I suspect the equivalent is true of Indian users. I don’t know how Japanese typewriters used to work, so I don’t know whether Romaji on a US keyboard is a satisfactory alternative. But I do know how Hindi typewriters used to work (and Panjabi, Bengali, Gujerati, Odiya etc. ones worked in a similar fashion) and the US keyboard option is a very poor alternative. Ridiculously, I don’t know how French, Spanish or German computer keyboards work, although I do know how traditional typewriters work in those languages.
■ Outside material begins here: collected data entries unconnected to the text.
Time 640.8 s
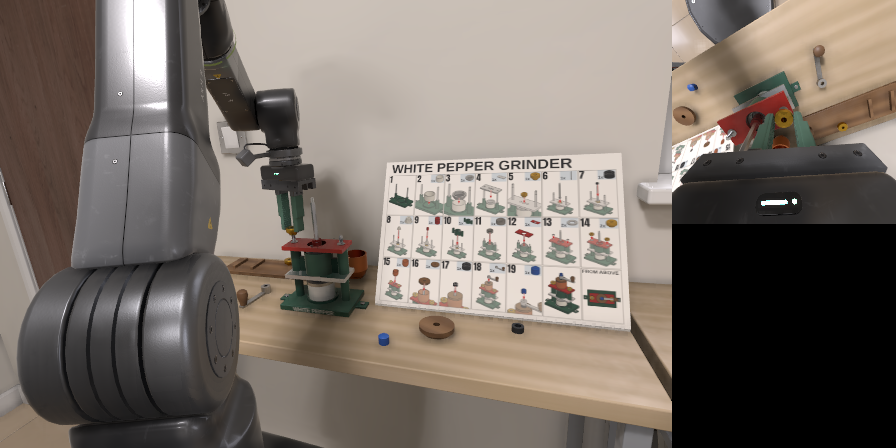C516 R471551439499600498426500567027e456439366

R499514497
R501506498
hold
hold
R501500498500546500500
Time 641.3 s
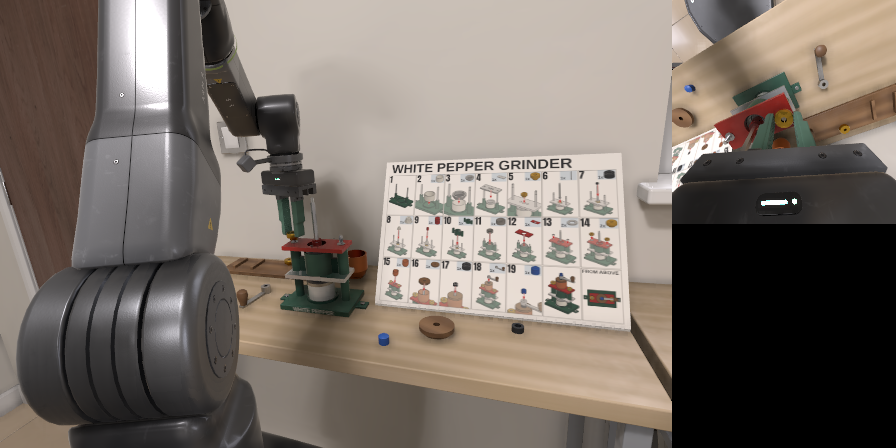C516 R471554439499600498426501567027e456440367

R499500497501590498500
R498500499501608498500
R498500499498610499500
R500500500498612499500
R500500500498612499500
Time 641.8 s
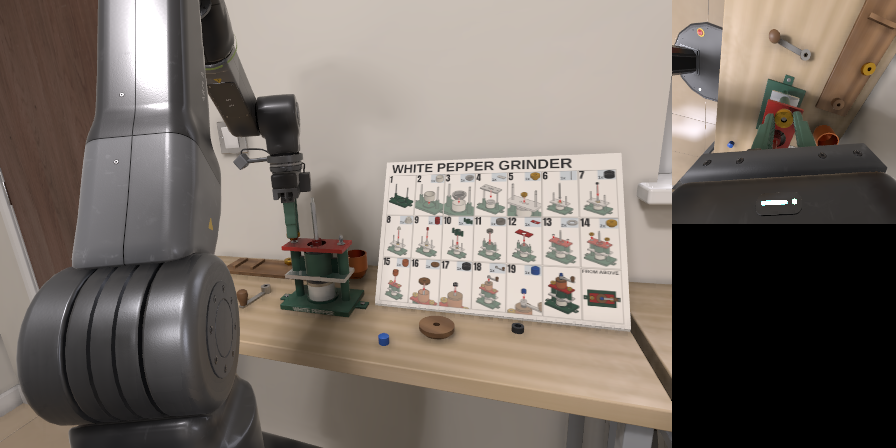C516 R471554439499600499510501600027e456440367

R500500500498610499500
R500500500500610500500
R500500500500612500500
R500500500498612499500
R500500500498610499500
If the computers aren’t the same, I suspect they’re a backwards step too. |
Chris Mahoney (1684) 2165 posts |
“Hunt and peck” with 2450 characters. I can’t say whether something “better” came along after that! As for computers, while there is a kana keyboard (as pictured previously in the thread), as pointed out a lot of people use a US-based layout. It’s technically slower (since you need to press, for example, K-A to get か) but does get the job done. Meanwhile, on phones, apparently the so-called “ten-key” kana input method is the most common. |
Clive Semmens (2335) 3276 posts |
I suspected that 8~) – almost anything must be better! The old Hindi typewriters, on the other hand, lent themselves beautifully to touch typing and used ~40% fewer keystrokes than US layout keyboards doing transliterated Hindi that’s converted to proper Hindi in software on the fly. I was reasonably good at it at one time – either on a typewriter or on an Acorn running my own rather hacky software. Anyone tell me how you type accented characters on a French computer? Or is it the same as on an old French typewriter (just two keystrokes for an accented character). |
Rick Murray (539) 13840 posts |
Clive: It depends upon the accented character. https://en.m.wikipedia.org/wiki/AZERTY Common ones are directly accessible – remember, contrary to practically every other layout on the planet, you need to shift to get numbers on the French keyboard, so é and the like are a simple keypress. Frankly I prefer the RISC OS and Windows UK International methods. While every character is preceded by an Alt modifier, it is regular and one doesn’t need to hunt down where keys are. |
Clive Semmens (2335) 3276 posts |
Not sure what the RISC OS and Windows UK international methods are, then. That description is exactly what my old French typewriter does, and it’s really quick for touch-typing. I made a variation on it for my own purposes on RISCOS, because I wanted a much wider range of languages to be reasonably usable (academic papers with authors’ names and addresses from all over the world – the papers themselves in English) but it was so idiosyncratic that I certainly wouldn’t release it into the wild! |
Chris Mahoney (1684) 2165 posts |
That’s what we have in NZ; the keyboards are physically ANSI (i.e. US) layout, but ` is a dead key for typing the so-called macronised vowels (ā, ē, ī, ō, ū) used in Māori. |
Rick Murray (539) 13840 posts |
Hmm… You know what they say about monkeys and typewriters, right? |
nemo (145) 2546 posts |
The MMK keyboard driver for RISC OS and my Windows driver support 16 dead-key accents, all with Alt: ` => ò grave " => ő hungarumlaut or double acute 6 => ô circumflex ^ => ǒ caron - => ō macron _ => ẕ lowline ; => ö dieresis : => ŏ breve ' => ó acute @ => å ring # => õ tilde ~ => ō macron again , => ç cedilla < => ą ogonek . => ṡ dot above > => ṇ dot below / => ħ bar I didn’t bother with hook or any of the non-European diacritics. The dead-keys on the MMK driver were different, I’ve forgotten. I prefer these now. I also have sexed quote on the brackets ‘’“” and en– and em—dash on N & M. Plus mathematical symbols ×÷± and other typographical niceties •™fifl. The hardest part is remembering what I’ve put where. |
Clive Semmens (2335) 3276 posts |
I like that. It’s the exact same set I supported with my idiosyncratic system. (Calling the double acute “hungarumlaut” is confusing, since Hungarian has not only a double acute, but ALSO an ordinary umlaut.) I didn’t try to support Vietnamese, which uses the Latin alphabet with multiple diacritics. Not sure what I’d have done if we’d had a Vietnamese author, but we never did. I’d probably have made a special font, with just the things necessary for the particular case. I did support Hindi (and I suppose still do, if anyone wants it, but I’ve not used it myself for years), with dead key diacritics, possibly as many as four on a single character.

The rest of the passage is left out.